Each pty (pseudo tty) has two ends, a master and a slave. In the xterm example, xterm would be holding onto the master file descriptor. Any key presses are written directly into the master fd. The slave fd (pts, or pty slave) is owned by a session and passed to whatever the foreground process group is.

Whenever an ASCII ETX character (^C) is written to the master, the kernel translates that into sending SIGINT to the foreground process group with the corresponding controlling terminal. This is actually a pty setting. You can run stty -a and see that the default is intr = ^C;, meaning ^C or ETX is the "SIGINT" character. This can be changed to a different character or disabled entirely.

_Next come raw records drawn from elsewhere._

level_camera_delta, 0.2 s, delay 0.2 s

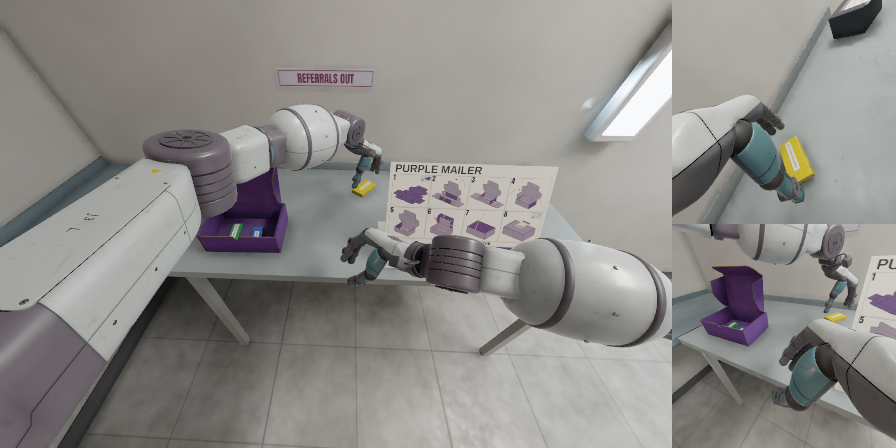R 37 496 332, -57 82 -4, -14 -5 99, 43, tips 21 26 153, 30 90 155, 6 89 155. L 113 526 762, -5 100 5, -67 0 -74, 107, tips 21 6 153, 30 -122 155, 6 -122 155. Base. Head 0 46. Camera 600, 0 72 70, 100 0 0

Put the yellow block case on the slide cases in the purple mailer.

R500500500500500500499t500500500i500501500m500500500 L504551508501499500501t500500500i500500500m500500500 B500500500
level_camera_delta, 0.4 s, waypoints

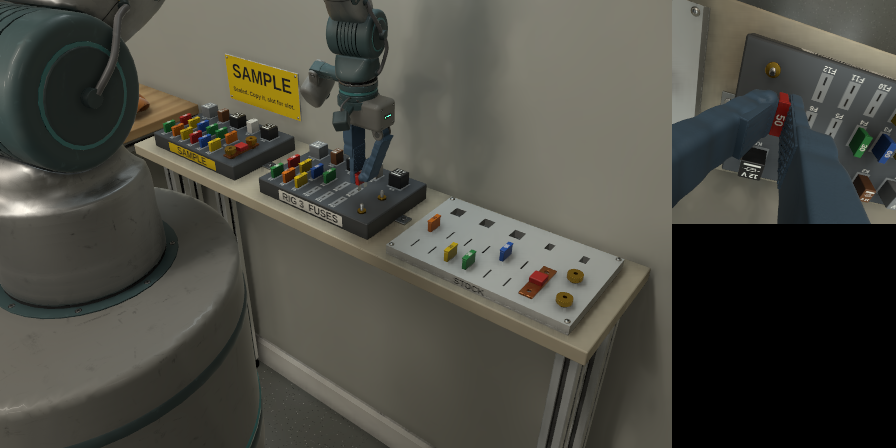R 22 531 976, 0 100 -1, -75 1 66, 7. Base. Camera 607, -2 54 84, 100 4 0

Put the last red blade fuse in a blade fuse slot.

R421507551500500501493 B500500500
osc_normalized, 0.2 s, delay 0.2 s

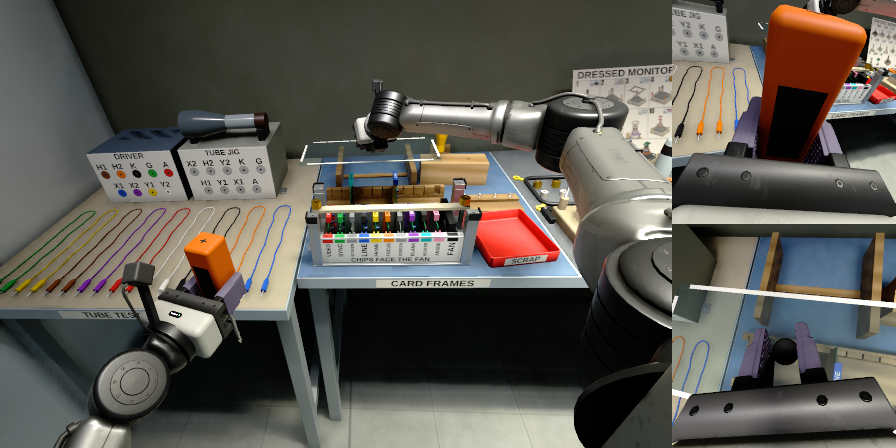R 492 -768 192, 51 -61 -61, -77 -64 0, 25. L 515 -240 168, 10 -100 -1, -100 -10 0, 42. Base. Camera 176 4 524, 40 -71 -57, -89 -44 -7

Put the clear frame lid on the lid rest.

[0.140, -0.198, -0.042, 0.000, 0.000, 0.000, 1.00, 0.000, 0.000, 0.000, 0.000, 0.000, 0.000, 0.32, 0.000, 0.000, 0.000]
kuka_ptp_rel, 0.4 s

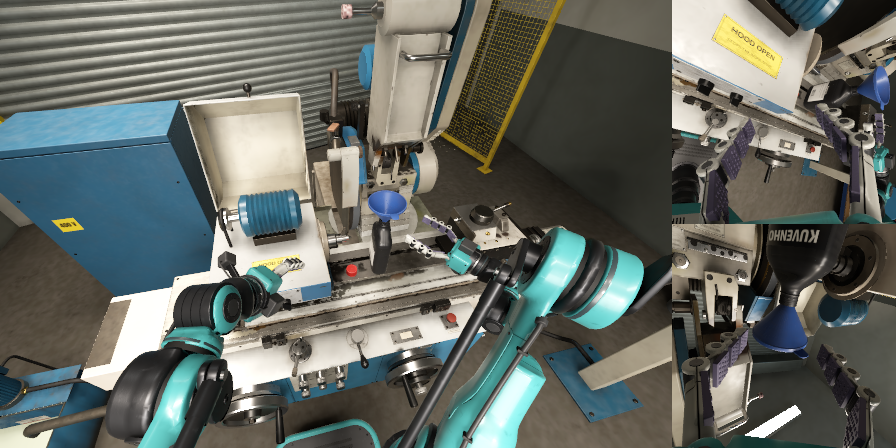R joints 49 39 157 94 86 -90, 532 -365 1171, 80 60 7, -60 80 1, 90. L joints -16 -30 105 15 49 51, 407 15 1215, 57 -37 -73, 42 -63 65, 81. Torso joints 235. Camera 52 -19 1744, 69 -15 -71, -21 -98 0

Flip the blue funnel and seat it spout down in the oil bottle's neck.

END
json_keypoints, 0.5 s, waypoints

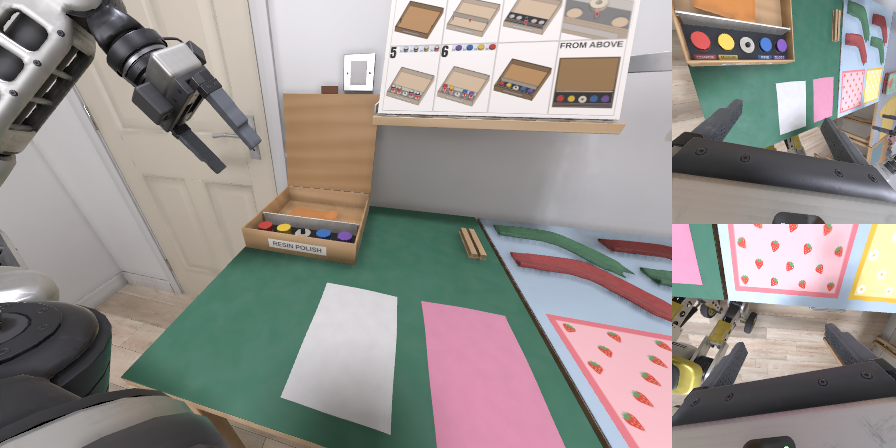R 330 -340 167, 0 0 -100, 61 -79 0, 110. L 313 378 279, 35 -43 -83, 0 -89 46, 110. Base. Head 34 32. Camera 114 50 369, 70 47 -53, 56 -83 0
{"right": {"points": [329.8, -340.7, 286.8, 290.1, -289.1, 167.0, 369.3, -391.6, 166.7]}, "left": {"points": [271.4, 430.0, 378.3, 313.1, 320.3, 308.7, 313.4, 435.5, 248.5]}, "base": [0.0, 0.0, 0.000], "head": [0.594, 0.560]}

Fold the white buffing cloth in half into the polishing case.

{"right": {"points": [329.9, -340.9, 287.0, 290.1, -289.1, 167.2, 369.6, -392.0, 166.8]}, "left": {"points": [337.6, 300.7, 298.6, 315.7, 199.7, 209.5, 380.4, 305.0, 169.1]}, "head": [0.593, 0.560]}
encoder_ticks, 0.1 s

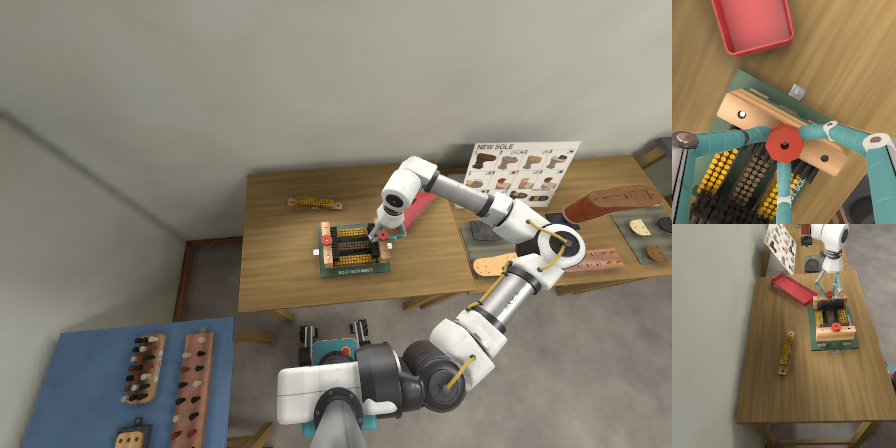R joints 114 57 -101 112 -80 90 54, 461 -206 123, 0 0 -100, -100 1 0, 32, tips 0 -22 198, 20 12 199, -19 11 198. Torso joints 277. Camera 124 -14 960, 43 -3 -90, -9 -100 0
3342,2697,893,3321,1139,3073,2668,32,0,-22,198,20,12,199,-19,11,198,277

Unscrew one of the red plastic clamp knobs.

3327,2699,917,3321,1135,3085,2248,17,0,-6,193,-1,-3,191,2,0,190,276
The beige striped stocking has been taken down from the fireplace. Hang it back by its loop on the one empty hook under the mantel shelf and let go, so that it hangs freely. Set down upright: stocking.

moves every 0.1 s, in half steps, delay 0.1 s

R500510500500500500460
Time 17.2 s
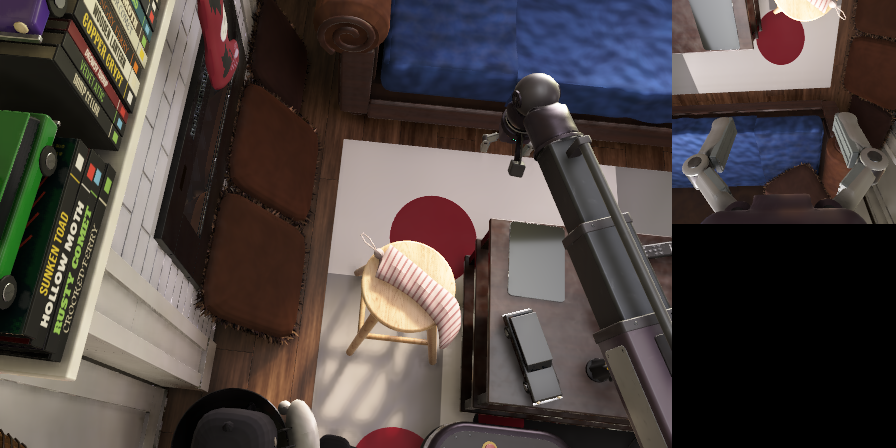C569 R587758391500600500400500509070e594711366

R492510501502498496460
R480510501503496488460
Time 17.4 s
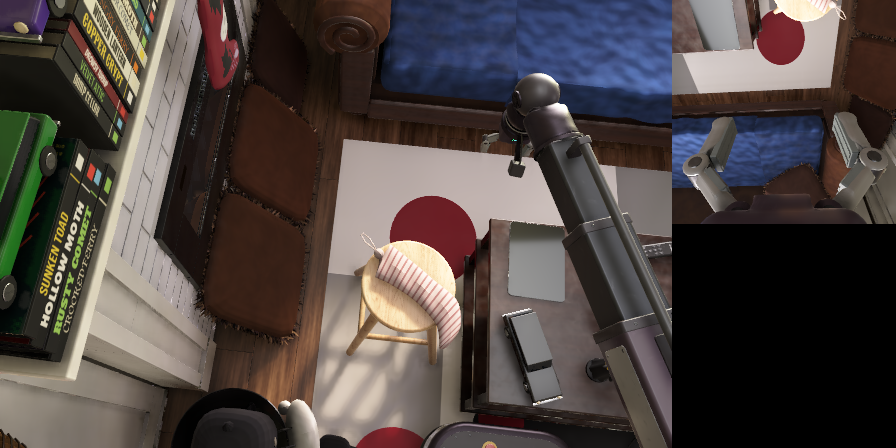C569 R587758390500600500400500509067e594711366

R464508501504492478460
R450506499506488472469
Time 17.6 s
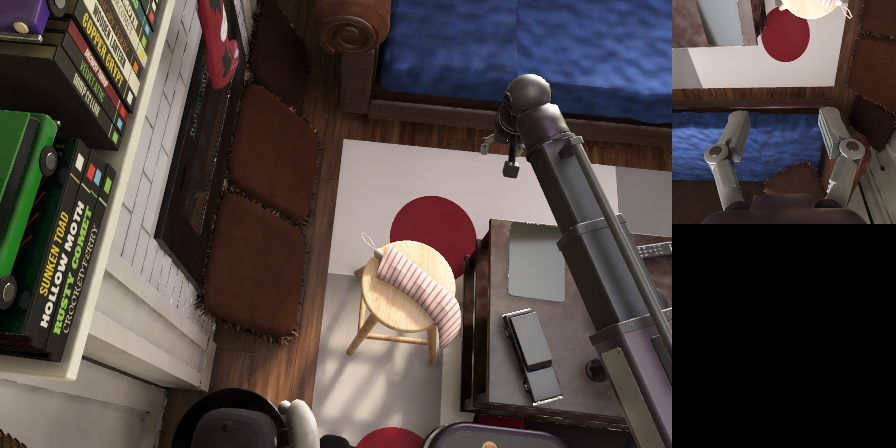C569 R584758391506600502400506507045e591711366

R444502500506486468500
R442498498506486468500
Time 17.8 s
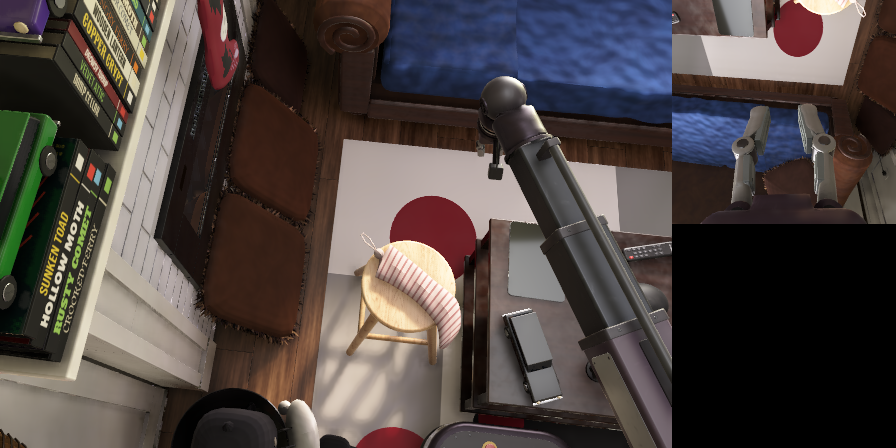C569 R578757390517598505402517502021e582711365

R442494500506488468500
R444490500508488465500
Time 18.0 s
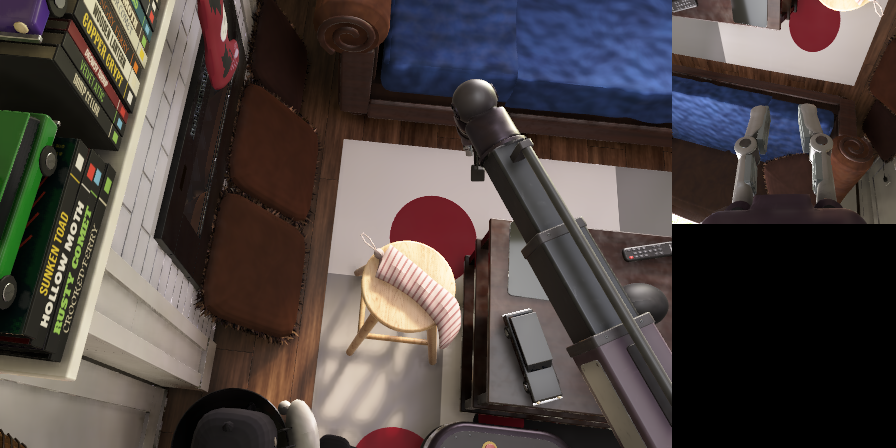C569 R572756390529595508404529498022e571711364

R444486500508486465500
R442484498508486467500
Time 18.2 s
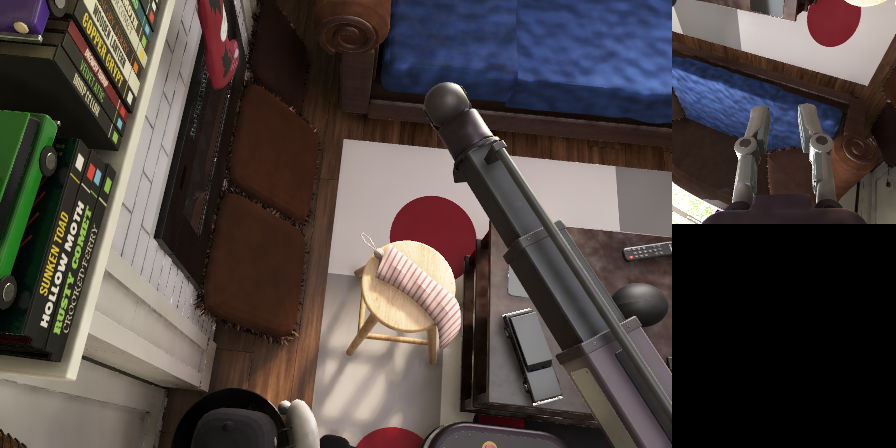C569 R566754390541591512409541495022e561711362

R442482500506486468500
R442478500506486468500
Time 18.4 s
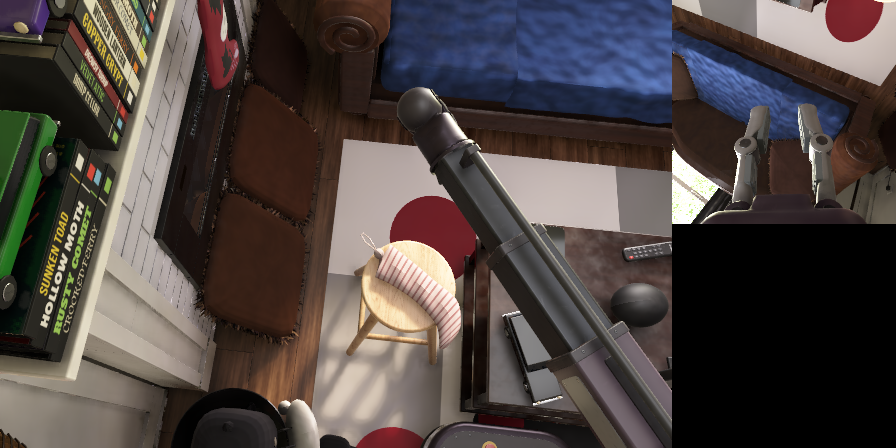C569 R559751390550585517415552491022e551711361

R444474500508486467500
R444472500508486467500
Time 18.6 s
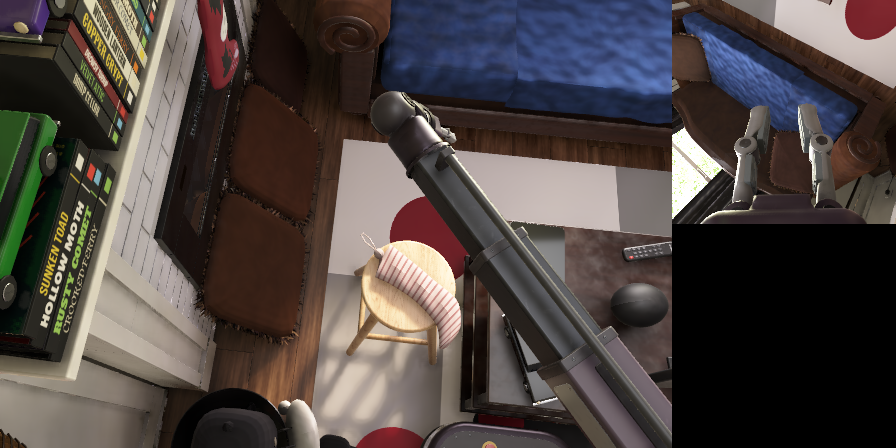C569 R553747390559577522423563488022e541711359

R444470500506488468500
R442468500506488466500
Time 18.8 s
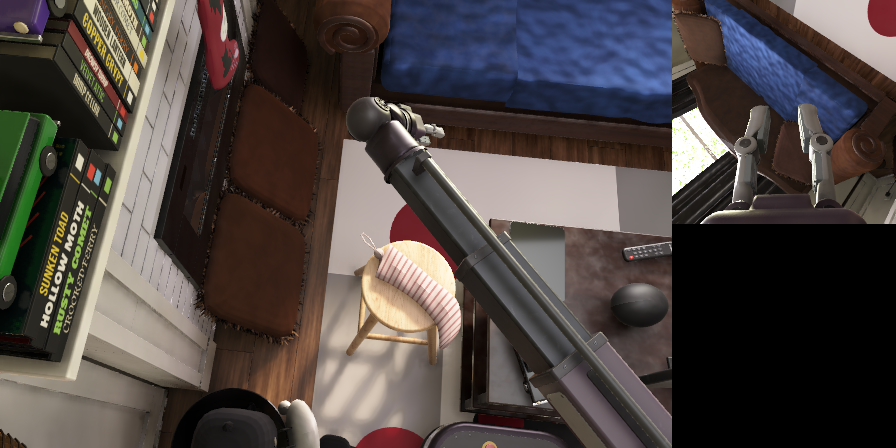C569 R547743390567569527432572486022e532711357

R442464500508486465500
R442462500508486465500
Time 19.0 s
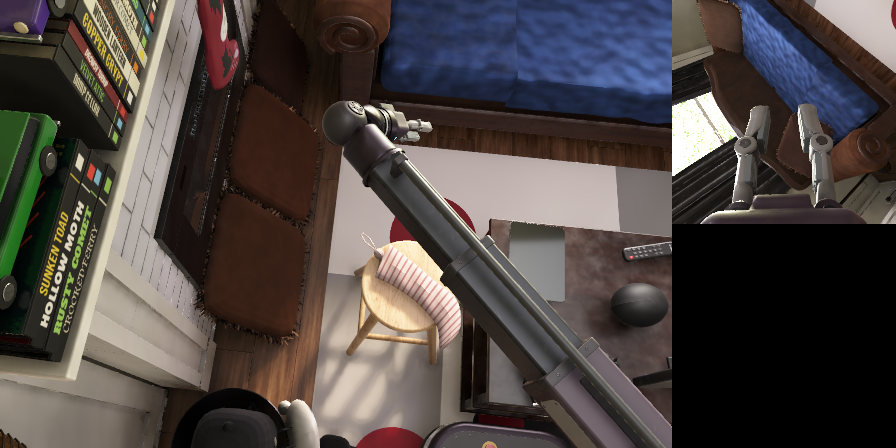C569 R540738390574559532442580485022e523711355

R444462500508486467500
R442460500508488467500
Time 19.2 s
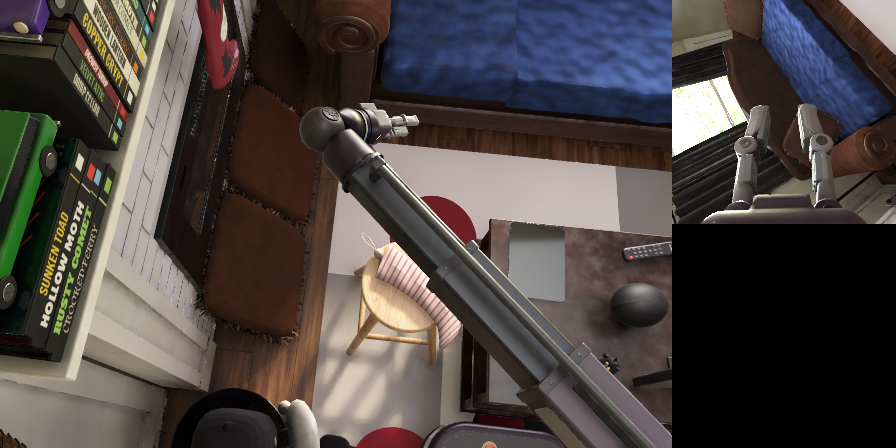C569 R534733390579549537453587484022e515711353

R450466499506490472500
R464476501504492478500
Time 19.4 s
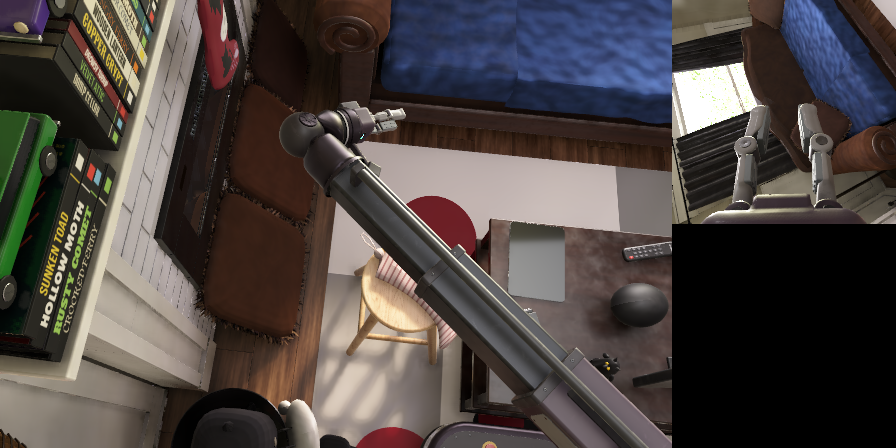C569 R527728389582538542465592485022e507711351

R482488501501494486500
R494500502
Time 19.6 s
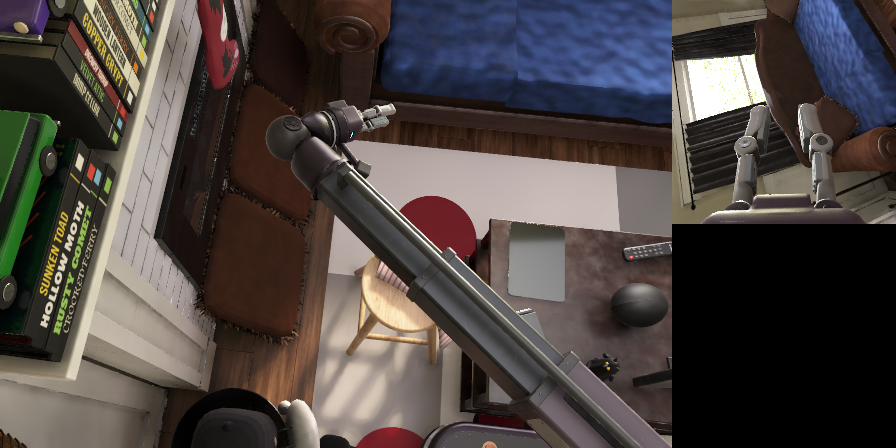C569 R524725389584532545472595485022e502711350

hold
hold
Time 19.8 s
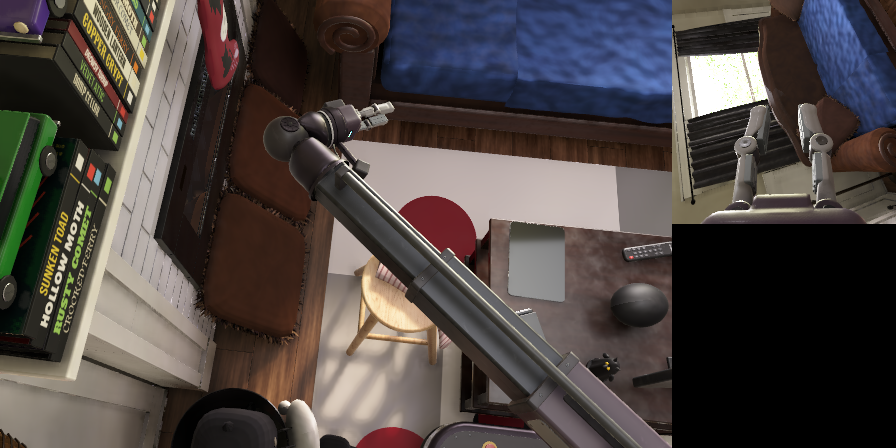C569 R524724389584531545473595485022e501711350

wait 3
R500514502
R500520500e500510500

A more complex example would be how Ctrl-C works through an interactive SSH session. Interactive SSH sessions allocate a pty on the server side. The client side pty is set to raw mode, meaning that the client side kernel will not translate ETX into SIGINT. Instead, the client side kernel passes the ETX along to the slave. In this case, the ssh client process takes that ETX and passes it along to the server sshd process. If the server sshd pty is not in raw mode, then the server's kernel will translate that ETX into a SIGINT to its foreground process group. This is how Ctrl-C sends SIGINT to the process running on the server instead of killing your client side SSH and leaving you hanging.